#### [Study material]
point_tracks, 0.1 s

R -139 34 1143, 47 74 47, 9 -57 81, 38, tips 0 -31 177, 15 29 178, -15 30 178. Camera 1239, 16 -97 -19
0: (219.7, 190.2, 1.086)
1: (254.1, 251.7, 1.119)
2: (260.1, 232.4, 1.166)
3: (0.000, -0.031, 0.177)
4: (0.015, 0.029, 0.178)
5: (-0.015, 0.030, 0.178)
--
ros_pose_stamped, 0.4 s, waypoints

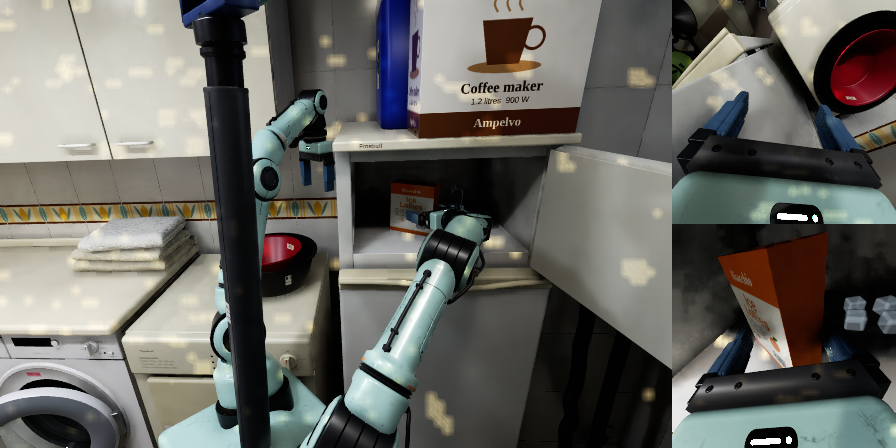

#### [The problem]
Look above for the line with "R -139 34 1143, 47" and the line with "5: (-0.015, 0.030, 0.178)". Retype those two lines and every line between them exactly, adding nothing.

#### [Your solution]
R -139 34 1143, 47 74 47, 9 -57 81, 38, tips 0 -31 177, 15 29 178, -15 30 178. Camera 1239, 16 -97 -19
0: (219.7, 190.2, 1.086)
1: (254.1, 251.7, 1.119)
2: (260.1, 232.4, 1.166)
3: (0.000, -0.031, 0.177)
4: (0.015, 0.029, 0.178)
5: (-0.015, 0.030, 0.178)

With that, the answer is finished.